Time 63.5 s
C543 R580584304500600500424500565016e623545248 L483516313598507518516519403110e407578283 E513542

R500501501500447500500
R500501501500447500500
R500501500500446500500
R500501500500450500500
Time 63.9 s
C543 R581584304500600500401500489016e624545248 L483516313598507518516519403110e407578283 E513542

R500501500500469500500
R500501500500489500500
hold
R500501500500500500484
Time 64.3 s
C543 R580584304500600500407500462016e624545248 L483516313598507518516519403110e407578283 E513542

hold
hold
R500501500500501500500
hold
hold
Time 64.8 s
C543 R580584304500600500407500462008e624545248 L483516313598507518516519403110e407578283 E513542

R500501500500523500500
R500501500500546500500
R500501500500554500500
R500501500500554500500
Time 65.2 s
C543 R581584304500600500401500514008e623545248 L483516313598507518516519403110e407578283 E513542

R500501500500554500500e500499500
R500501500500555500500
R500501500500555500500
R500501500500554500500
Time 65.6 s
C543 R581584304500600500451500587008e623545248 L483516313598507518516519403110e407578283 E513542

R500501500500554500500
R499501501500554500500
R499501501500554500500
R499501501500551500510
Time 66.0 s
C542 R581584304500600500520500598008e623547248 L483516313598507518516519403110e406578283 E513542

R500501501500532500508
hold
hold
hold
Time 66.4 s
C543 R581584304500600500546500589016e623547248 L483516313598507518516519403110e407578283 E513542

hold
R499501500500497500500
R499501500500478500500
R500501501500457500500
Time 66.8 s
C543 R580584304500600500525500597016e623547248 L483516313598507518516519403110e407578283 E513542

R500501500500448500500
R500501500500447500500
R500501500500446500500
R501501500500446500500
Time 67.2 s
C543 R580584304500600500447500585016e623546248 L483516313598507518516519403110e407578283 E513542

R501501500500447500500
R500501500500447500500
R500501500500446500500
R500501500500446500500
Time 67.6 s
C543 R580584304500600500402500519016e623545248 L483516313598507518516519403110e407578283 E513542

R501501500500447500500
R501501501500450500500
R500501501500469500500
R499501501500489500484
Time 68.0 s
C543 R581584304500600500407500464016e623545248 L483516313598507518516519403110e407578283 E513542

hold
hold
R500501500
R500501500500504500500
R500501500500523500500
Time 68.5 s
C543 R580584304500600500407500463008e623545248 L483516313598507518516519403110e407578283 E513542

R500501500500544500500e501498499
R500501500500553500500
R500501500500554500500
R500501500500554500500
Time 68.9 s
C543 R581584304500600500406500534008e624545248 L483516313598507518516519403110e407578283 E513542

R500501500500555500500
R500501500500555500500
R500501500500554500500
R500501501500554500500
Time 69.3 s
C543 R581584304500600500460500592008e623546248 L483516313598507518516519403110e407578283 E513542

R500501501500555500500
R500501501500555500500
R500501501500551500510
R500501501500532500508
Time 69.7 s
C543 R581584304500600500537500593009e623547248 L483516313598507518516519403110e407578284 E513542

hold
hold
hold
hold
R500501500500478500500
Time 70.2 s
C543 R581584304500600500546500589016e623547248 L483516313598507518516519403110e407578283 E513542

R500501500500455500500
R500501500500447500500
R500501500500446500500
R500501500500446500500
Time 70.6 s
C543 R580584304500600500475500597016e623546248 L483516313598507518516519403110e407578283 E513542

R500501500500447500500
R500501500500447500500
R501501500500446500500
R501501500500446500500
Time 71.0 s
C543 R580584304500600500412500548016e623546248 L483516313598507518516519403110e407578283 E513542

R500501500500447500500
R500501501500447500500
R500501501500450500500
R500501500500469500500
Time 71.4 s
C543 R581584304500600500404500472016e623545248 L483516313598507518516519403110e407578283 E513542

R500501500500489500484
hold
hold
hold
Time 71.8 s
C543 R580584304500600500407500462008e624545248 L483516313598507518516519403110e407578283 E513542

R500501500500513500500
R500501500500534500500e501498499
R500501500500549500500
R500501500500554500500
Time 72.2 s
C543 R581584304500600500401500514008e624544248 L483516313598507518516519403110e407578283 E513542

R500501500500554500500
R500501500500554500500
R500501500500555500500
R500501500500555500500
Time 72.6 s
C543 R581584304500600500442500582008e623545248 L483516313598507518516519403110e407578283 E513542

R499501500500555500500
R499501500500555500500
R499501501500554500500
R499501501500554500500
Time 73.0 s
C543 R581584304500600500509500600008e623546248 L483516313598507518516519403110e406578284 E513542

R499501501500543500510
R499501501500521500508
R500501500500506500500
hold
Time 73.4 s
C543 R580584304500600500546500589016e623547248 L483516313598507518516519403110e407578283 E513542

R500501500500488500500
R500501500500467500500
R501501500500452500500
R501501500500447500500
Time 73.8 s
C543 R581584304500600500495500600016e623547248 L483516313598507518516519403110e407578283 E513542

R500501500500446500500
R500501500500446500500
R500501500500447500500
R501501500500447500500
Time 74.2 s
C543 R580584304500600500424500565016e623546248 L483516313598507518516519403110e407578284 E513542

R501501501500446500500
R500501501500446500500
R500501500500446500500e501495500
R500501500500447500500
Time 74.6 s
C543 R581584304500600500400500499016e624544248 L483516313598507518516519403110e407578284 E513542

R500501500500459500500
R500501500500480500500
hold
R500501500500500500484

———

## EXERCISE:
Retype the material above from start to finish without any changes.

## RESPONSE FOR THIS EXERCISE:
Time 63.5 s
C543 R580584304500600500424500565016e623545248 L483516313598507518516519403110e407578283 E513542

R500501501500447500500
R500501501500447500500
R500501500500446500500
R500501500500450500500
Time 63.9 s
C543 R581584304500600500401500489016e624545248 L483516313598507518516519403110e407578283 E513542

R500501500500469500500
R500501500500489500500
hold
R500501500500500500484
Time 64.3 s
C543 R580584304500600500407500462016e624545248 L483516313598507518516519403110e407578283 E513542

hold
hold
R500501500500501500500
hold
hold
Time 64.8 s
C543 R580584304500600500407500462008e624545248 L483516313598507518516519403110e407578283 E513542

R500501500500523500500
R500501500500546500500
R500501500500554500500
R500501500500554500500
Time 65.2 s
C543 R581584304500600500401500514008e623545248 L483516313598507518516519403110e407578283 E513542

R500501500500554500500e500499500
R500501500500555500500
R500501500500555500500
R500501500500554500500
Time 65.6 s
C543 R581584304500600500451500587008e623545248 L483516313598507518516519403110e407578283 E513542

R500501500500554500500
R499501501500554500500
R499501501500554500500
R499501501500551500510
Time 66.0 s
C542 R581584304500600500520500598008e623547248 L483516313598507518516519403110e406578283 E513542

R500501501500532500508
hold
hold
hold
Time 66.4 s
C543 R581584304500600500546500589016e623547248 L483516313598507518516519403110e407578283 E513542

hold
R499501500500497500500
R499501500500478500500
R500501501500457500500
Time 66.8 s
C543 R580584304500600500525500597016e623547248 L483516313598507518516519403110e407578283 E513542

R500501500500448500500
R500501500500447500500
R500501500500446500500
R501501500500446500500
Time 67.2 s
C543 R580584304500600500447500585016e623546248 L483516313598507518516519403110e407578283 E513542

R501501500500447500500
R500501500500447500500
R500501500500446500500
R500501500500446500500
Time 67.6 s
C543 R580584304500600500402500519016e623545248 L483516313598507518516519403110e407578283 E513542

R501501500500447500500
R501501501500450500500
R500501501500469500500
R499501501500489500484
Time 68.0 s
C543 R581584304500600500407500464016e623545248 L483516313598507518516519403110e407578283 E513542

hold
hold
R500501500
R500501500500504500500
R500501500500523500500
Time 68.5 s
C543 R580584304500600500407500463008e623545248 L483516313598507518516519403110e407578283 E513542

R500501500500544500500e501498499
R500501500500553500500
R500501500500554500500
R500501500500554500500
Time 68.9 s
C543 R581584304500600500406500534008e624545248 L483516313598507518516519403110e407578283 E513542

R500501500500555500500
R500501500500555500500
R500501500500554500500
R500501501500554500500
Time 69.3 s
C543 R581584304500600500460500592008e623546248 L483516313598507518516519403110e407578283 E513542

R500501501500555500500
R500501501500555500500
R500501501500551500510
R500501501500532500508
Time 69.7 s
C543 R581584304500600500537500593009e623547248 L483516313598507518516519403110e407578284 E513542

hold
hold
hold
hold
R500501500500478500500
Time 70.2 s
C543 R581584304500600500546500589016e623547248 L483516313598507518516519403110e407578283 E513542

R500501500500455500500
R500501500500447500500
R500501500500446500500
R500501500500446500500
Time 70.6 s
C543 R580584304500600500475500597016e623546248 L483516313598507518516519403110e407578283 E513542

R500501500500447500500
R500501500500447500500
R501501500500446500500
R501501500500446500500
Time 71.0 s
C543 R580584304500600500412500548016e623546248 L483516313598507518516519403110e407578283 E513542

R500501500500447500500
R500501501500447500500
R500501501500450500500
R500501500500469500500
Time 71.4 s
C543 R581584304500600500404500472016e623545248 L483516313598507518516519403110e407578283 E513542

R500501500500489500484
hold
hold
hold
Time 71.8 s
C543 R580584304500600500407500462008e624545248 L483516313598507518516519403110e407578283 E513542

R500501500500513500500
R500501500500534500500e501498499
R500501500500549500500
R500501500500554500500
Time 72.2 s
C543 R581584304500600500401500514008e624544248 L483516313598507518516519403110e407578283 E513542

R500501500500554500500
R500501500500554500500
R500501500500555500500
R500501500500555500500
Time 72.6 s
C543 R581584304500600500442500582008e623545248 L483516313598507518516519403110e407578283 E513542

R499501500500555500500
R499501500500555500500
R499501501500554500500
R499501501500554500500
Time 73.0 s
C543 R581584304500600500509500600008e623546248 L483516313598507518516519403110e406578284 E513542

R499501501500543500510
R499501501500521500508
R500501500500506500500
hold
Time 73.4 s
C543 R580584304500600500546500589016e623547248 L483516313598507518516519403110e407578283 E513542

R500501500500488500500
R500501500500467500500
R501501500500452500500
R501501500500447500500
Time 73.8 s
C543 R581584304500600500495500600016e623547248 L483516313598507518516519403110e407578283 E513542

R500501500500446500500
R500501500500446500500
R500501500500447500500
R501501500500447500500
Time 74.2 s
C543 R580584304500600500424500565016e623546248 L483516313598507518516519403110e407578284 E513542

R501501501500446500500
R500501501500446500500
R500501500500446500500e501495500
R500501500500447500500
Time 74.6 s
C543 R581584304500600500400500499016e624544248 L483516313598507518516519403110e407578284 E513542

R500501500500459500500
R500501500500480500500
hold
R500501500500500500484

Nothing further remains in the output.